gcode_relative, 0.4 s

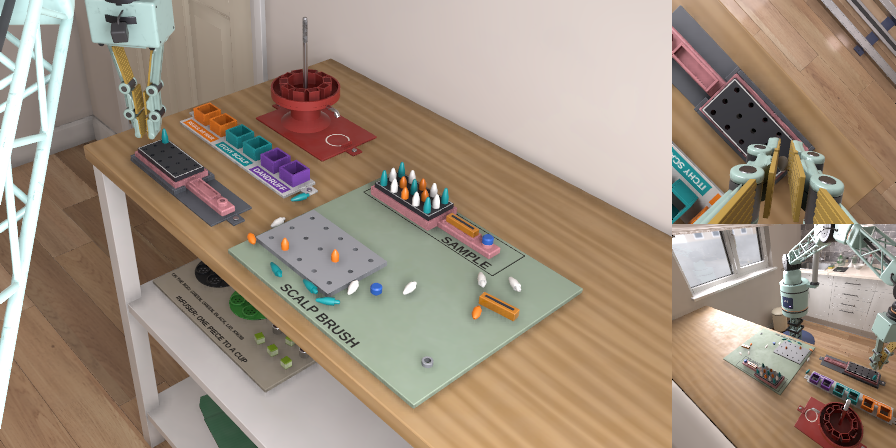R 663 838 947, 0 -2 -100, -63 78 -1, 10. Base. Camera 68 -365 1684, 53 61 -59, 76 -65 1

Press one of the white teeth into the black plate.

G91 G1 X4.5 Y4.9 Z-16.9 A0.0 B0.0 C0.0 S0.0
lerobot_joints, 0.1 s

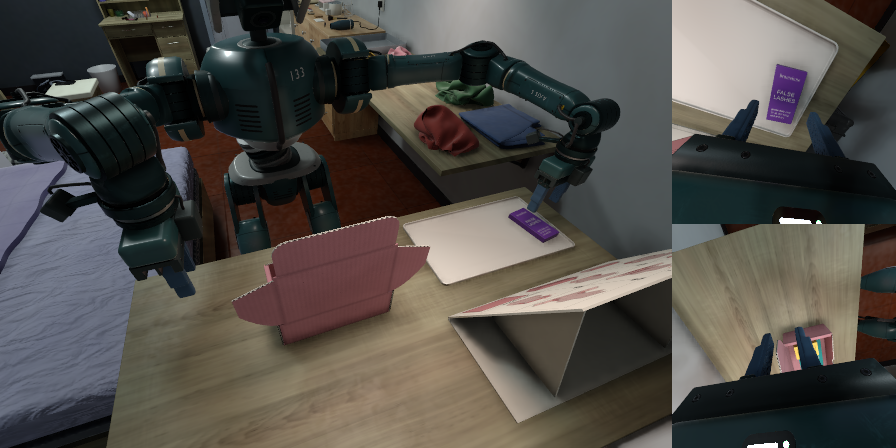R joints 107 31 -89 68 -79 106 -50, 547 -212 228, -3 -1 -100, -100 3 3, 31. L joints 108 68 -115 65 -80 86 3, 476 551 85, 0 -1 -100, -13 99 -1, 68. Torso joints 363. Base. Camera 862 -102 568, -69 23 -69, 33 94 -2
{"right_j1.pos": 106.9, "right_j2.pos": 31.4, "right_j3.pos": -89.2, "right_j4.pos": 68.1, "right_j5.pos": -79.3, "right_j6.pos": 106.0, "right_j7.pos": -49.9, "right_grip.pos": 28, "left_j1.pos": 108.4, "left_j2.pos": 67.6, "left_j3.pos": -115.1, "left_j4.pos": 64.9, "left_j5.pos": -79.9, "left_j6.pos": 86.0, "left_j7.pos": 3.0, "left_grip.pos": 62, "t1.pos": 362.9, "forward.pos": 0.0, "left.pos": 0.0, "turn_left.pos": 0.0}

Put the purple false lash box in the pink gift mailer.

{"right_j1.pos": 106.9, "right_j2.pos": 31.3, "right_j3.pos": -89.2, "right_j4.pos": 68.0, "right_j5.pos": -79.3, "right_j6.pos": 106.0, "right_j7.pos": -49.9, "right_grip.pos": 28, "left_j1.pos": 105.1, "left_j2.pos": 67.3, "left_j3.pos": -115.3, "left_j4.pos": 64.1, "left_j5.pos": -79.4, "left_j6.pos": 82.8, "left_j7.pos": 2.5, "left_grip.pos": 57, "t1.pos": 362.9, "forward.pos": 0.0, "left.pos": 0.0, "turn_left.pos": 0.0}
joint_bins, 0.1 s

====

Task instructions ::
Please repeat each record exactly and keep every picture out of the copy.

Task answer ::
gcode_relative, 0.4 s

R 663 838 947, 0 -2 -100, -63 78 -1, 10. Base. Camera 68 -365 1684, 53 61 -59, 76 -65 1

Press one of the white teeth into the black plate.

G91 G1 X4.5 Y4.9 Z-16.9 A0.0 B0.0 C0.0 S0.0
lerobot_joints, 0.1 s

R joints 107 31 -89 68 -79 106 -50, 547 -212 228, -3 -1 -100, -100 3 3, 31. L joints 108 68 -115 65 -80 86 3, 476 551 85, 0 -1 -100, -13 99 -1, 68. Torso joints 363. Base. Camera 862 -102 568, -69 23 -69, 33 94 -2
{"right_j1.pos": 106.9, "right_j2.pos": 31.4, "right_j3.pos": -89.2, "right_j4.pos": 68.1, "right_j5.pos": -79.3, "right_j6.pos": 106.0, "right_j7.pos": -49.9, "right_grip.pos": 28, "left_j1.pos": 108.4, "left_j2.pos": 67.6, "left_j3.pos": -115.1, "left_j4.pos": 64.9, "left_j5.pos": -79.9, "left_j6.pos": 86.0, "left_j7.pos": 3.0, "left_grip.pos": 62, "t1.pos": 362.9, "forward.pos": 0.0, "left.pos": 0.0, "turn_left.pos": 0.0}

Put the purple false lash box in the pink gift mailer.

{"right_j1.pos": 106.9, "right_j2.pos": 31.3, "right_j3.pos": -89.2, "right_j4.pos": 68.0, "right_j5.pos": -79.3, "right_j6.pos": 106.0, "right_j7.pos": -49.9, "right_grip.pos": 28, "left_j1.pos": 105.1, "left_j2.pos": 67.3, "left_j3.pos": -115.3, "left_j4.pos": 64.1, "left_j5.pos": -79.4, "left_j6.pos": 82.8, "left_j7.pos": 2.5, "left_grip.pos": 57, "t1.pos": 362.9, "forward.pos": 0.0, "left.pos": 0.0, "turn_left.pos": 0.0}
joint_bins, 0.1 s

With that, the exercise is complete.